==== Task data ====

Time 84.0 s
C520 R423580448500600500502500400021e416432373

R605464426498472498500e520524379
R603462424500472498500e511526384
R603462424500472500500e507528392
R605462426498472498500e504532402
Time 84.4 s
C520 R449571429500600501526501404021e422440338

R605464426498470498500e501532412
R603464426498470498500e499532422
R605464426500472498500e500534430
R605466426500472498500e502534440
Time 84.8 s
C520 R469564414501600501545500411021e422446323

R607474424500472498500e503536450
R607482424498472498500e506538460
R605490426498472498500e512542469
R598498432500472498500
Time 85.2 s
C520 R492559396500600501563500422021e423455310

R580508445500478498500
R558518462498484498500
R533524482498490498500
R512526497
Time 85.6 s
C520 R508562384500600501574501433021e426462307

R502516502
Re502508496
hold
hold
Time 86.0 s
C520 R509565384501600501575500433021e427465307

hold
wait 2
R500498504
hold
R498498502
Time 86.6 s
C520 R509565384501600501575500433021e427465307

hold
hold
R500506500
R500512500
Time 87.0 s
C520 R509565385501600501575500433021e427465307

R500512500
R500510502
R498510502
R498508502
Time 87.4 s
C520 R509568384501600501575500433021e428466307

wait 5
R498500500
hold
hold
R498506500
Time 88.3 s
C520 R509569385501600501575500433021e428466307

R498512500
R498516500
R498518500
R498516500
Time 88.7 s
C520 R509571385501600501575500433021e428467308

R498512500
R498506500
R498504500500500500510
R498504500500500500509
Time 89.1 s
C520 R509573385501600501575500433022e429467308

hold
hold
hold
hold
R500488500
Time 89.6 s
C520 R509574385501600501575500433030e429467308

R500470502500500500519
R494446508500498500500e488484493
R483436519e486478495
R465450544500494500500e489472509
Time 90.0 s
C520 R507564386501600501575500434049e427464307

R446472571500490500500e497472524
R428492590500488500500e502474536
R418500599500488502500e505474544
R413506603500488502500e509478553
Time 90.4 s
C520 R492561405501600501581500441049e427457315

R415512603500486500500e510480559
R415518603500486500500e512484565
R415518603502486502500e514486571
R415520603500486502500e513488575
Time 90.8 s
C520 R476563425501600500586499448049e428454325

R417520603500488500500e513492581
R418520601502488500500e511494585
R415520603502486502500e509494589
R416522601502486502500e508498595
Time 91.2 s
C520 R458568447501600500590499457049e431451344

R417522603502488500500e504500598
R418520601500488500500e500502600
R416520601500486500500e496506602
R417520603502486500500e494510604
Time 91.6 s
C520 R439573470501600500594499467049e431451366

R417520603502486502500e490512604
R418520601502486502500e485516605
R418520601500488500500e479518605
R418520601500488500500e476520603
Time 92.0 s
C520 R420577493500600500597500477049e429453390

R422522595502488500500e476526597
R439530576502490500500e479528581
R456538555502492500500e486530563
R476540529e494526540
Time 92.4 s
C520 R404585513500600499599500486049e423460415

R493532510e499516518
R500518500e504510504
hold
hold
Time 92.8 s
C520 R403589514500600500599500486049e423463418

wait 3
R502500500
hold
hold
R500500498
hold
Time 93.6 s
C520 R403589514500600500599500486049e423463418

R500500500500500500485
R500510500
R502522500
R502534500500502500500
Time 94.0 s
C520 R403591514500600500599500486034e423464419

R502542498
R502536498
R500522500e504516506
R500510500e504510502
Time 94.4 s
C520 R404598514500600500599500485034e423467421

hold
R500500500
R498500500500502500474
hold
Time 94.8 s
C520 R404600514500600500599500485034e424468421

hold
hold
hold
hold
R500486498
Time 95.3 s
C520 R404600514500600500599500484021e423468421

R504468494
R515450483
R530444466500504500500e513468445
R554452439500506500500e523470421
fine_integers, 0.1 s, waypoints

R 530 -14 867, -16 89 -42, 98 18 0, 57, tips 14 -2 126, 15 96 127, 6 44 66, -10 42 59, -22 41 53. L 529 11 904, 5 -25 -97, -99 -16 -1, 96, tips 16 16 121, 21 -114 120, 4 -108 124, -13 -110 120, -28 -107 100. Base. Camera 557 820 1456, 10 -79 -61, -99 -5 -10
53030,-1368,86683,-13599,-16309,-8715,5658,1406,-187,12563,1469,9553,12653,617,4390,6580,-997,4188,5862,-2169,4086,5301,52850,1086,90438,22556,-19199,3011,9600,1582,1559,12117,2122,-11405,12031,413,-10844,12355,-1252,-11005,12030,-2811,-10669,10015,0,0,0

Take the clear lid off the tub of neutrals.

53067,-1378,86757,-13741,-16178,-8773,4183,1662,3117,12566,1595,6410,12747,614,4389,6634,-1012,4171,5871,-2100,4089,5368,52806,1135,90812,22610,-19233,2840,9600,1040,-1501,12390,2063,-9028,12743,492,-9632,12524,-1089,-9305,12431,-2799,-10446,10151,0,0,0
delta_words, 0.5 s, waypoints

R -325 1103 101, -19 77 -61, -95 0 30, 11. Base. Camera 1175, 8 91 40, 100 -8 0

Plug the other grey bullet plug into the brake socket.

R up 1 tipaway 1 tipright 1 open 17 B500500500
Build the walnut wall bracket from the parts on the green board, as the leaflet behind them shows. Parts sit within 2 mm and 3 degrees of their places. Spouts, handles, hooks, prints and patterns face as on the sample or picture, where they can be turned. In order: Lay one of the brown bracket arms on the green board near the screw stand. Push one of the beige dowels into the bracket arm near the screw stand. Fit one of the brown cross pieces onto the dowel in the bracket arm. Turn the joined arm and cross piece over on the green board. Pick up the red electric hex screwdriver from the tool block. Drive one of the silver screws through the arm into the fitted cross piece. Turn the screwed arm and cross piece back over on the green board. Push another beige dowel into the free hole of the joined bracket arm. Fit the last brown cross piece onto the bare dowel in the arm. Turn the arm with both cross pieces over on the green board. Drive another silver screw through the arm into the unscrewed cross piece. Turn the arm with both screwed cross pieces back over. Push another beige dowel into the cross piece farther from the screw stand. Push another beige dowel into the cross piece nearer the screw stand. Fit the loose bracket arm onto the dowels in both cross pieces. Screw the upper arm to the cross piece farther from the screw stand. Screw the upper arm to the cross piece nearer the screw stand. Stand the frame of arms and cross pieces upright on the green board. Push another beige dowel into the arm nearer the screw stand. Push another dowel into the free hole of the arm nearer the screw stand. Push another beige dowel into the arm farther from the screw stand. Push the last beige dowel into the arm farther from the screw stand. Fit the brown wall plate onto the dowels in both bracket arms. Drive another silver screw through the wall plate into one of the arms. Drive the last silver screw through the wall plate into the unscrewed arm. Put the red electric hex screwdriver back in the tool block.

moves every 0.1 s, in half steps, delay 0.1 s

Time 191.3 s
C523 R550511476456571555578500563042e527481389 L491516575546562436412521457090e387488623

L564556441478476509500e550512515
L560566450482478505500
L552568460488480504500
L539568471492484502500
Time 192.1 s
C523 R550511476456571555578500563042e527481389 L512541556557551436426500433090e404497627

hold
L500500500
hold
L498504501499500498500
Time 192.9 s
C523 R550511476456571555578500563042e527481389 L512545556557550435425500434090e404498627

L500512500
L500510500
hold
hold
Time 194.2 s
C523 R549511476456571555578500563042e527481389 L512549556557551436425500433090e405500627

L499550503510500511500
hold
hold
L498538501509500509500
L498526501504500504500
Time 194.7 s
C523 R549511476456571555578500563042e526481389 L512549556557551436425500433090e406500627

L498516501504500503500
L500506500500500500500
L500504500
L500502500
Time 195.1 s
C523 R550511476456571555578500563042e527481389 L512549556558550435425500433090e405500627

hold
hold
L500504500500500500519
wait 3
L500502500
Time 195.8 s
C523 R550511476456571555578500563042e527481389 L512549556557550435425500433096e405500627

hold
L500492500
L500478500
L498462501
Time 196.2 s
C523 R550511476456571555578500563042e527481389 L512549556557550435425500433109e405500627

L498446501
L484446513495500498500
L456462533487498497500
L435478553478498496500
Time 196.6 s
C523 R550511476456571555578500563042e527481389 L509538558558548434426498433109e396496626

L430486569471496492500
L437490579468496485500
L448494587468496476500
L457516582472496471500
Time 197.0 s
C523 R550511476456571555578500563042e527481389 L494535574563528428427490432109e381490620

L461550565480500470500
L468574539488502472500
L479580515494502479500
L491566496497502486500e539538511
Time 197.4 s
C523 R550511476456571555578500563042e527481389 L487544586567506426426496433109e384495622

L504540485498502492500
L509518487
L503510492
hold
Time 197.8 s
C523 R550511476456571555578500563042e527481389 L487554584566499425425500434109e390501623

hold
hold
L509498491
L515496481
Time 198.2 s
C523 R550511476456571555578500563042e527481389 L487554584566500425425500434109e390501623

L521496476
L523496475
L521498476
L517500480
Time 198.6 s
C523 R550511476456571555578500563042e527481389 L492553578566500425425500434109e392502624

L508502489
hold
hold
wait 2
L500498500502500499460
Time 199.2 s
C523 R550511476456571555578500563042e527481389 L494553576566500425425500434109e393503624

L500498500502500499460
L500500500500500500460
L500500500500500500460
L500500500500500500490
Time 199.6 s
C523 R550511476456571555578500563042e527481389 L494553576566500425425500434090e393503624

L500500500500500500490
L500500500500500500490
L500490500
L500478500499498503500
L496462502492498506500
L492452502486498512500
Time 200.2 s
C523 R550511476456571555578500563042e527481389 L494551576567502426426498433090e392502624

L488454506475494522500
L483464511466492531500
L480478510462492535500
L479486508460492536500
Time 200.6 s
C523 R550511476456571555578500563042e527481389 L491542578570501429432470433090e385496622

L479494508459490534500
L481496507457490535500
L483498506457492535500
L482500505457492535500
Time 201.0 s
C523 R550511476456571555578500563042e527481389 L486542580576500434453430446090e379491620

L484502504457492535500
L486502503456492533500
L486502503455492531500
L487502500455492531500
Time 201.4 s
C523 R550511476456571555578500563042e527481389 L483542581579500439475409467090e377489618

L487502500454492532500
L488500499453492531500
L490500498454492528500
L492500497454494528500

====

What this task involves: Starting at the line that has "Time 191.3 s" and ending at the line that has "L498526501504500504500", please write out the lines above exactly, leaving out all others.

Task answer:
Time 191.3 s
C523 R550511476456571555578500563042e527481389 L491516575546562436412521457090e387488623

L564556441478476509500e550512515
L560566450482478505500
L552568460488480504500
L539568471492484502500
Time 192.1 s
C523 R550511476456571555578500563042e527481389 L512541556557551436426500433090e404497627

hold
L500500500
hold
L498504501499500498500
Time 192.9 s
C523 R550511476456571555578500563042e527481389 L512545556557550435425500434090e404498627

L500512500
L500510500
hold
hold
Time 194.2 s
C523 R549511476456571555578500563042e527481389 L512549556557551436425500433090e405500627

L499550503510500511500
hold
hold
L498538501509500509500
L498526501504500504500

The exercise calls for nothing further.